Methods Params(M) Pretrained RGBNT201
mAP Rank-1 Rank-5 Rank-10
TOP-ReID 324.53 CLIP 73.3 77.2 85.9 90.1
MambaPro 160.34 CLIP 78.7 83.5 89.6 92.9
 
Table 10: Comparison with CLIP-based TOP-ReID.
 
Methods Performance Aggregation Complexity
mAP R-1 R-5 R-10 FLOPs(G) Params(M)
MA(Trans) 77.0 80.4 88.4 90.9 1.81 14.19
MA(Mamba) 78.9 83.4 89.8 91.9 1.42 9.47
 
Table 11: Performance with different aggregation methods.

Effect of Mamba Block in MA. To clarify, the complete MA module includes both intra-modal and inter-modal interactions. A fair comparison is shown in Tab. 6 between Row 3 (standard Transformer applied across all three modalities) and Row 5 (using Mamba blocks). Mamba achieves a 1% mAP increase with nearly half the FLOPs of the Transformer. To further enhance modeling capability, we add Intra-MA, and the final MA achieves a 3.4% mAP improvement with FLOPs and parameters comparable to the Transformer block.
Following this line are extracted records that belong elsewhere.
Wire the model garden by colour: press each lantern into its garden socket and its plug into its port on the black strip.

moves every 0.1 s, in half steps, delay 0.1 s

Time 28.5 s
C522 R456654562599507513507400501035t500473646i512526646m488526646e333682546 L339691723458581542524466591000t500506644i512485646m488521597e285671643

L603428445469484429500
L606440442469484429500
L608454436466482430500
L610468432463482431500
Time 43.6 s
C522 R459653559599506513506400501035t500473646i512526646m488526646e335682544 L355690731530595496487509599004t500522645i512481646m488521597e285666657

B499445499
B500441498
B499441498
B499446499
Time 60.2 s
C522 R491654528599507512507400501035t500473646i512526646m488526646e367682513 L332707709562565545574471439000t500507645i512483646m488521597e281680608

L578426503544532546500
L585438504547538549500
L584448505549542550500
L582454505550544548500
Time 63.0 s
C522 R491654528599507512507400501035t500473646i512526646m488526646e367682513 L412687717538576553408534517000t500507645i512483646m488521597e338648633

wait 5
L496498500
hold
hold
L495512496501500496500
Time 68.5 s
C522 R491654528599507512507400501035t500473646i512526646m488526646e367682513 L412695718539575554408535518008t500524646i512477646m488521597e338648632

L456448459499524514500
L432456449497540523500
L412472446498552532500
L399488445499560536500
Additionally, in Tab. 11, we validate MA’s effectiveness by replacing Mamba blocks in both MA-inter and MA-intra with Transformers, denoted as MA(Trans), verifying the superiority of our proposed Mamba-based MA.

 
Methods RGBNT100 Complexity
CLIP(L) CLIP(F) PFA SRP MA mAP Rank-1 Rank-5 Rank-10 Mem.(G) Param.(M)
A 17.9 40.9 50.5 56.0 21.79 0
B 80.7 93.5 96.2 96.7 28.73 86.14
C 81.6 93.9 95.0 95.6 28.21 28.34
D 79.1 92.9 94.2 94.9 24.65 28.48
E 82.0 94.0 95.3 95.8 32.05 56.82
F 83.9 94.7 94.9 95.3 38.01 74.20
G 83.1 94.1 94.9 95.6 45.36 160.34
 
Table 12: Performance comparison with key components.

Generalization to Vehicle Datasets

In Tab. 12, we validate the effectiveness of key components on the vehicle dataset RGBNT100. Here, the memory consumption is measured with a batch size of 128. Comparing Model A with Model B, we observe a remarkable improvement in mAP, showcasing the necessity of knowledge transfer. In Model C, PFA outperforms the fully fine-tuned CLIP, showcasing the effectiveness of parallel knowledge transfer. Meanwhile, Model D shows competitive performance, showing the effectiveness of SRP. Furthermore, through the combination of SRP and PFA, Model E achieves higher performance. Finally, with the MA module, Model F achieves the best performance. Similarly, we also compare our method with the fully fine-tuned CLIP, which has a much higher complexity. In contrast, our method achieves better performance with lower complexity, validating the effectiveness of our proposed method on vehicle datasets.

E. Visualization Results

In this part, we provide the Grad-CAM visualizations of firM,M{n,r,t}f^{M}_{ir},M\in\{n,r,t\}. These features are the fully interacted features of different modalities after MA. To be specific, we visualize discriminative features of persons and vehicles in Fig. 10 and Fig. 11, respectively. As we can see, different modalities have different discriminative regions, which means the complementary information is effectively utilized. Meanwhile, in Fig. 10, the discriminative regions are consistent with the human perception, where fine-grained details like the head, clothes, shoes and bags are highlighted. In Fig. 11, we exhibit the samples with different visual scenarios and viewpoints. We observe that even certain modalities are completely invisible, the discriminative regions are still highlighted, showcasing the effectiveness of modality interaction. In conclusion, the Grad-CAM visualizations fully validate the effectiveness of our proposed method.